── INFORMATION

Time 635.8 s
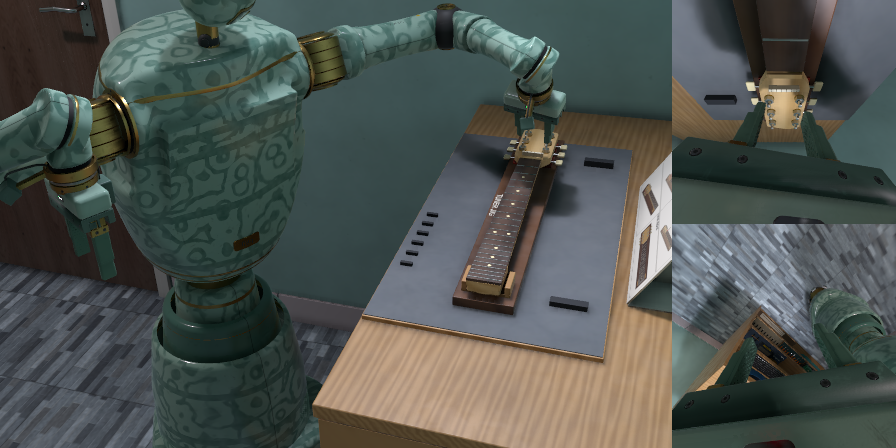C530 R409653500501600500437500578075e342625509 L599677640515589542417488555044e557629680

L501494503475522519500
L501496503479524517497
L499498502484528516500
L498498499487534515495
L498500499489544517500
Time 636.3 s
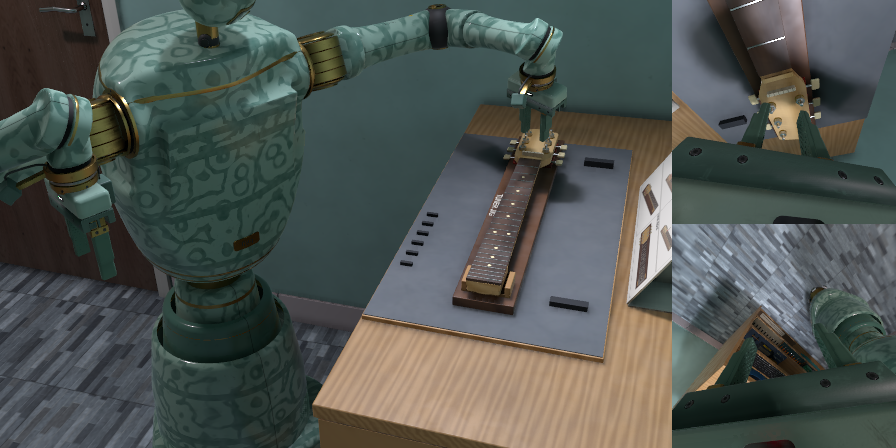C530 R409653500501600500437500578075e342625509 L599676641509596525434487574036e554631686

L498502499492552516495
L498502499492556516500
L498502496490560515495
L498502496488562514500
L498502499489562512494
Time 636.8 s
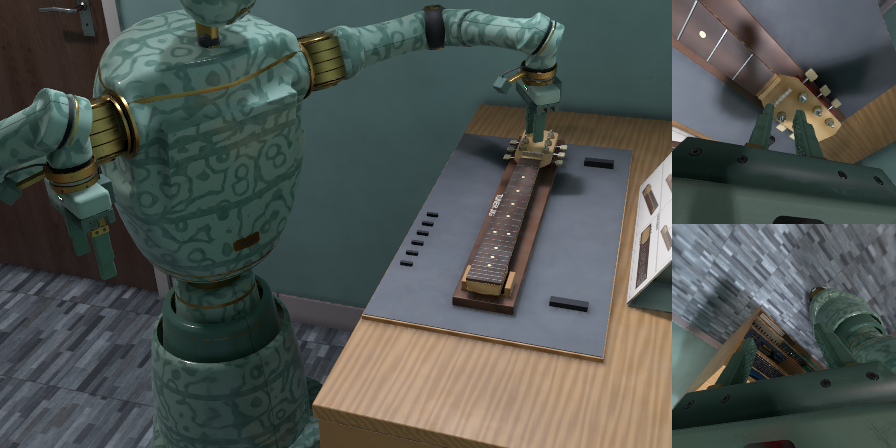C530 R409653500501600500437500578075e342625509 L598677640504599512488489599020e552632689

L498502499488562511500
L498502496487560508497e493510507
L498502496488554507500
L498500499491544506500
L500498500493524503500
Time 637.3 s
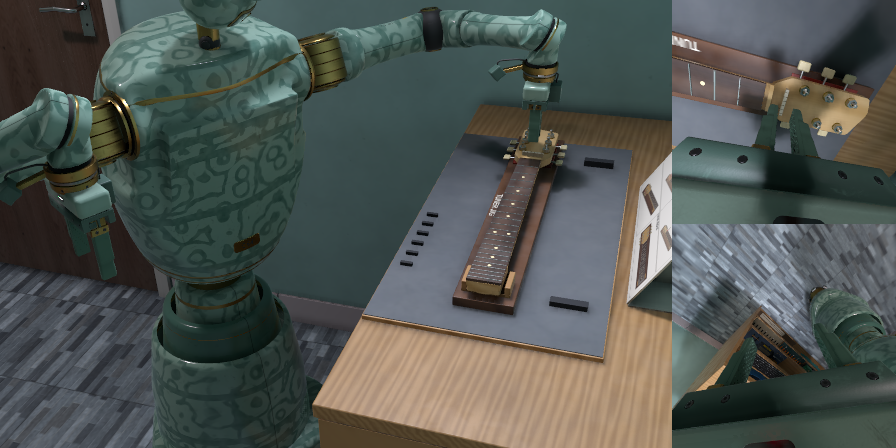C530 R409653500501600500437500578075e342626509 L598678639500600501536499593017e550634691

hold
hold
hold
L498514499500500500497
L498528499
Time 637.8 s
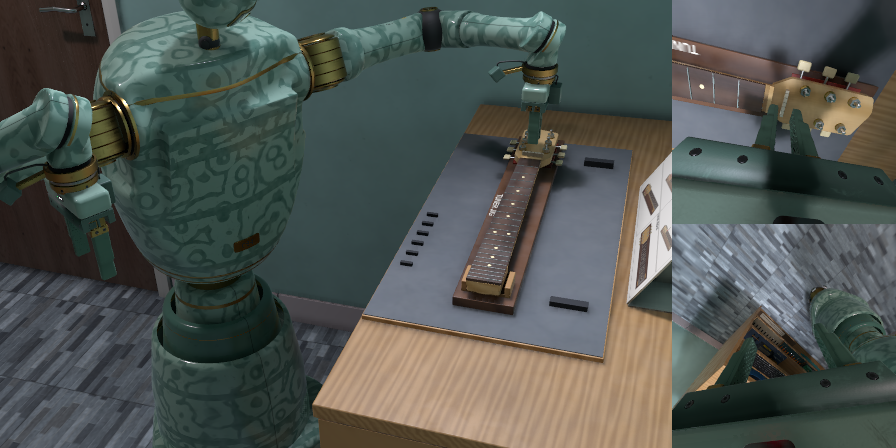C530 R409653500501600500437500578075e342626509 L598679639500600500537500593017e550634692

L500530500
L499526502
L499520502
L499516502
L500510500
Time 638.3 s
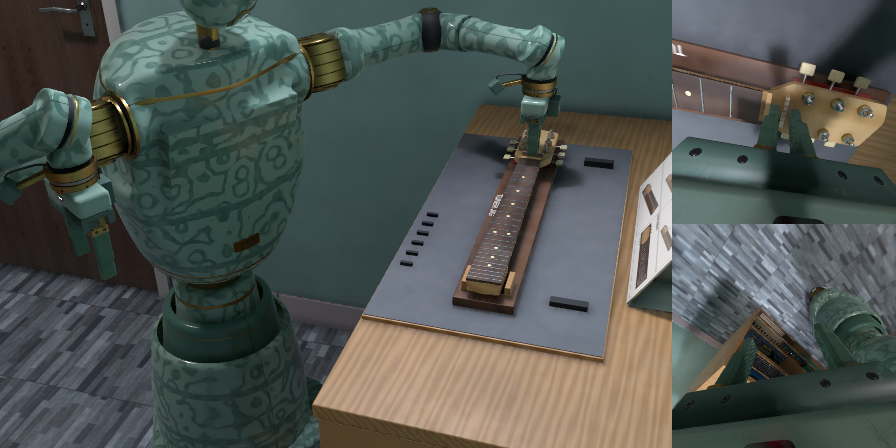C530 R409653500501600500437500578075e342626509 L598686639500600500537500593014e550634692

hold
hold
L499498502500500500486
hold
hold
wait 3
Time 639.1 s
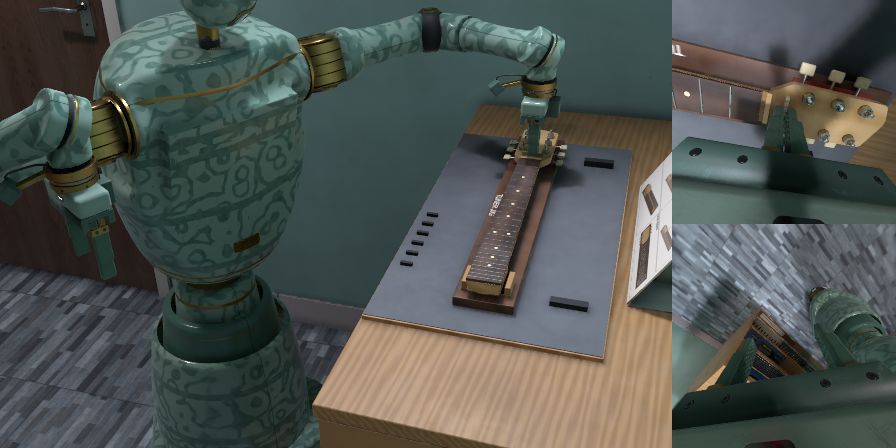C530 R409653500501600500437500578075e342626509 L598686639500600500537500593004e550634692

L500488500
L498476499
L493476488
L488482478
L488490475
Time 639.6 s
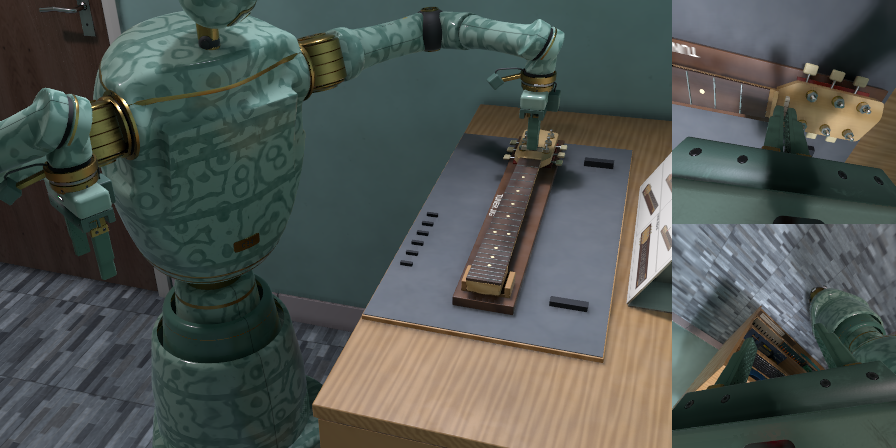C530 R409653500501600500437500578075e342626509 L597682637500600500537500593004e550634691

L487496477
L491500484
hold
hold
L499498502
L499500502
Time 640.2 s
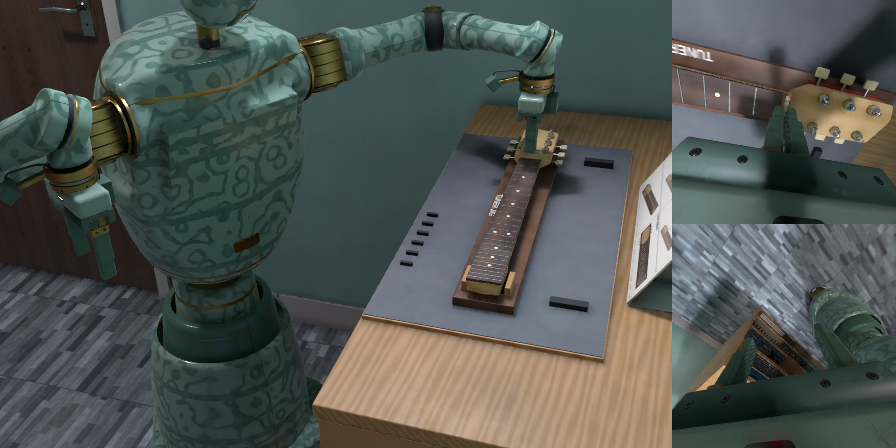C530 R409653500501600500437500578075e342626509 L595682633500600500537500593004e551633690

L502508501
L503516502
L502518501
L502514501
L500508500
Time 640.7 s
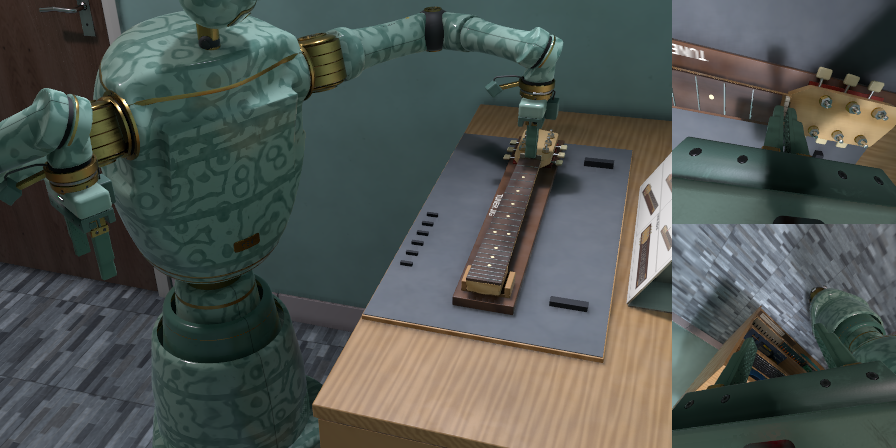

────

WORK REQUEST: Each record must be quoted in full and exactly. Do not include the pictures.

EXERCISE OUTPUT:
Time 635.8 s
C530 R409653500501600500437500578075e342625509 L599677640515589542417488555044e557629680

L501494503475522519500
L501496503479524517497
L499498502484528516500
L498498499487534515495
L498500499489544517500
Time 636.3 s
C530 R409653500501600500437500578075e342625509 L599676641509596525434487574036e554631686

L498502499492552516495
L498502499492556516500
L498502496490560515495
L498502496488562514500
L498502499489562512494
Time 636.8 s
C530 R409653500501600500437500578075e342625509 L598677640504599512488489599020e552632689

L498502499488562511500
L498502496487560508497e493510507
L498502496488554507500
L498500499491544506500
L500498500493524503500
Time 637.3 s
C530 R409653500501600500437500578075e342626509 L598678639500600501536499593017e550634691

hold
hold
hold
L498514499500500500497
L498528499
Time 637.8 s
C530 R409653500501600500437500578075e342626509 L598679639500600500537500593017e550634692

L500530500
L499526502
L499520502
L499516502
L500510500
Time 638.3 s
C530 R409653500501600500437500578075e342626509 L598686639500600500537500593014e550634692

hold
hold
L499498502500500500486
hold
hold
wait 3
Time 639.1 s
C530 R409653500501600500437500578075e342626509 L598686639500600500537500593004e550634692

L500488500
L498476499
L493476488
L488482478
L488490475
Time 639.6 s
C530 R409653500501600500437500578075e342626509 L597682637500600500537500593004e550634691

L487496477
L491500484
hold
hold
L499498502
L499500502
Time 640.2 s
C530 R409653500501600500437500578075e342626509 L595682633500600500537500593004e551633690

L502508501
L503516502
L502518501
L502514501
L500508500
Time 640.7 s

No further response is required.